His parents succumbed last year, and Mr Massambo, 45, a farmer, has spent the last three months fighting a losing battle against starvation that has made little stick creatures dressed in rags of his six children.

Mr Massambo's story is repeated in hundreds of homes in villages and neighbourhoods around the central highlands city of Huambo, where Angola's renewed civil war and drought last year have brought severe food shortages to a region once regarded as the country's breadbasket.

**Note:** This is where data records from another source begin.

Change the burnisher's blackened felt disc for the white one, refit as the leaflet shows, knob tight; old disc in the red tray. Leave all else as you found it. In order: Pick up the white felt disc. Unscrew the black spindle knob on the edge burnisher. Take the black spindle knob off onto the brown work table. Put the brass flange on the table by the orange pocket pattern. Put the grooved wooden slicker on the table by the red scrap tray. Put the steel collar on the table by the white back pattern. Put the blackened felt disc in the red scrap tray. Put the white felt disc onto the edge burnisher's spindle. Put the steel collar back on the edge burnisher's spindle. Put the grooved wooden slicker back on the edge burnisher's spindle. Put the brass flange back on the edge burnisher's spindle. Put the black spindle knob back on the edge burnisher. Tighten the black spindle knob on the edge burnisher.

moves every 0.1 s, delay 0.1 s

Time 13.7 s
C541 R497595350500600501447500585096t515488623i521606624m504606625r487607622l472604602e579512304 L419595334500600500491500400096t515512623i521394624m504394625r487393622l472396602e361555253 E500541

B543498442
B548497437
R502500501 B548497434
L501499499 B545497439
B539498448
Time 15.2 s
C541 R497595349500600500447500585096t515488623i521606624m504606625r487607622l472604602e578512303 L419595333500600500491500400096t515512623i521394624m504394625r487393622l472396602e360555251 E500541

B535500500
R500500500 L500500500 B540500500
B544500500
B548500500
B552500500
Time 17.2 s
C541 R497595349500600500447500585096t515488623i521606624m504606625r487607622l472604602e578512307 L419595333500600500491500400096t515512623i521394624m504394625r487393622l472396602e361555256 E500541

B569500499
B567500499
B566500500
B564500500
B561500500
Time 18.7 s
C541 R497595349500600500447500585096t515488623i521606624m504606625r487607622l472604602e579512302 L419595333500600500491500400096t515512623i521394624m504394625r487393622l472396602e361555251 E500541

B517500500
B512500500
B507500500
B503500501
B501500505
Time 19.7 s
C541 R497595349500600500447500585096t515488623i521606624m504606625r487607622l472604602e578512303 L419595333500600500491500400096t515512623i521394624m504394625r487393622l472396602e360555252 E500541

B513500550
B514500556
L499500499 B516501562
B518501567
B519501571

Thousands of children wander around the area dressed in rags and bedevilled by kwashiorkor.

Mariano Ndelefy, the senior soba, or elder, of Nanghenya village, about 15 miles (24km) east of Huambo, said one-tenth of his 675 villagers had starved to death since November. 'It began in November, and the children were the first to begin dying,' he said. 'We are eating some leaves, but the people do not have the strength to look for food anymore.'

Fierce clashes around Huambo in the past year between troops loyal to Jonas Savimbi's Unita rebels and soldiers of President Jose Eduardo dos Santos's Popular Movement for the Liberation of Angola (MPLA) government, and aerial bombardments, have destroyed a once vibrant agricultural economy. The war resumed after Mr Savimbi refused to accept his defeat in UN-backed general elections in September 1992 and, after a 55-day siege, Unita captured Huambo in March last year.

Since then, efforts by international aid agencies to rush in food supplies have been hampered by bombing raids by government jets and by fears that the fighting, which had been at a low ebb during the past three months of UN-brokered peace talks in Lusaka, Zambia, would flare afresh.

Those fears were proved correct on Saturday as intense battles erupted around another important central highlands town, Cuito, about 120 miles east of Huambo. Radio reports from the area said at least 48 people had been killed at the weekend and the International Committee of the Red Cross (ICRC) sought to negotiate the evacuation of foreign aid workers from the rebel-besieged city.

The food shortages in the central highlands, home of the staunchly pro-Unita Ovimbundu people, were expected to worsen between now and the end of March, the usual time for harvesting the region's vast maize fields, according to aid workers and Catholic Church officials in the area. Food available on the open market is too expensive for most residents of Huambo, where the destruction of industries and government offices has meant unemployment is nearly 100 per cent.

Even the harvest could be jeopardised by the lack of rains in recent weeks. 'We are praying, hoping every day for the rain,' said Cornelius Kok, a Dutch Catholic priest who has been at the Cuando mission, about five miles from Nanghenya, for the past 14 years. 'I have never seen people dying here because they had nothing to eat. A lot of people are going to the city, but there is nothing to eat there. People are selling off everything they have: clothes, shoes, tables.'

As they have in similarly distressed government-controlled areas, aid agencies such as Caritas, the ICRC, the Save the Children Fund, Medecins sans Frontieres and the UN World Food Programme have been setting up feeding kitchens in Huambo and sending in food for the past month, but supplies have fallen well short of needs.

Roger Ruffy, the ICRC delegate in Huambo, estimated that more than 200,000 people in and around Huambo were in immediate danger. 'It is quite a grim situation that we face now because we know that we do not really attend the needs of the very malnourished children who make up two-fifths of the children . . . in our kitchens,' said Mr Ruffy.

One such victim was Fornuto Sapara, 2, whose survival chances were rated poor by the chief nurse at Huambo's central hospital's paediatric ward, which cares for 90 severely malnourished children.